This is the second year of the Annual Interfaith Awards
The awards were presented yesterday at the launch of "Threads of Compassion - Guidelines for Multifaith and Interfaith Events"
The details of the two awards are below.
If you would like any more information feel free to contact me
This award is to recognise the individual who is deemed to have made the most significant contribution to developing understanding of faith diversity.
This year the award is presented to Margaret McNulty. Margaret has worked for many years with people who are seeking asylum, refugees, migrant workers and people from minority-ethnic backgrounds. She has used every opportunity to raise issues of faith diversity. The recipient has been an active supporter of the Interfaith Forum for very many years and could always be relied on to ask a pertinent question at the end of the meeting.

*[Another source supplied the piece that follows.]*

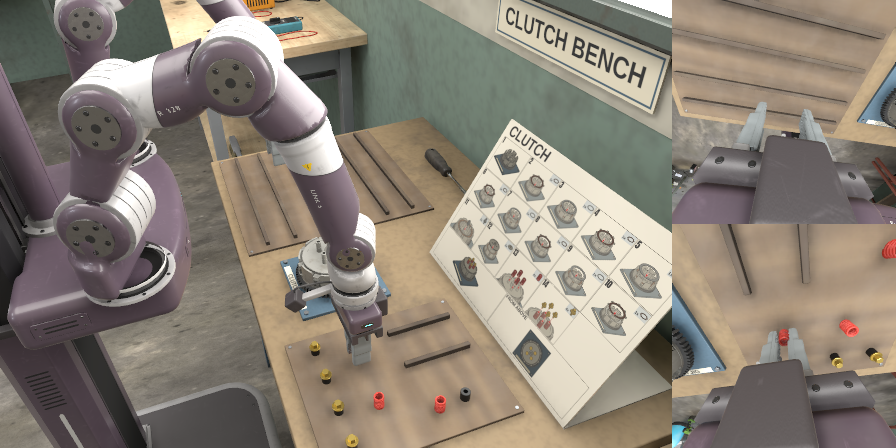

Margaret works in a voluntary capacity as Information Officer and committee member with EMBRACE and she has ensured that EMBRACE has a link on its web site entitled “Interfaith Understanding”. Here is a short excerpt from what she has written on that site:
“The term ‘inter-faith’ is sometimes used to refer to inter-denominational relationships within Christianity but here we focus on relationships between Christians and members of other world faiths. Christians vary in their attitudes to inter-faith engagement, depending on their own belief systems. Some feel that there are many ways to the one Divine Centre; some that other religions may contain truth but there is no salvation, except through Christ; still more see Christianity as the only true religion. These differing approaches are reflected in the degrees to which Christians are prepared to come together with others, and the boundaries they place on engagement. However, in a world of growing secularism, poverty, oppression, violence, mistrust and fear, many people welcome greater opportunities for encouraging mutual understanding and a possible common approach to some moral and social issues.”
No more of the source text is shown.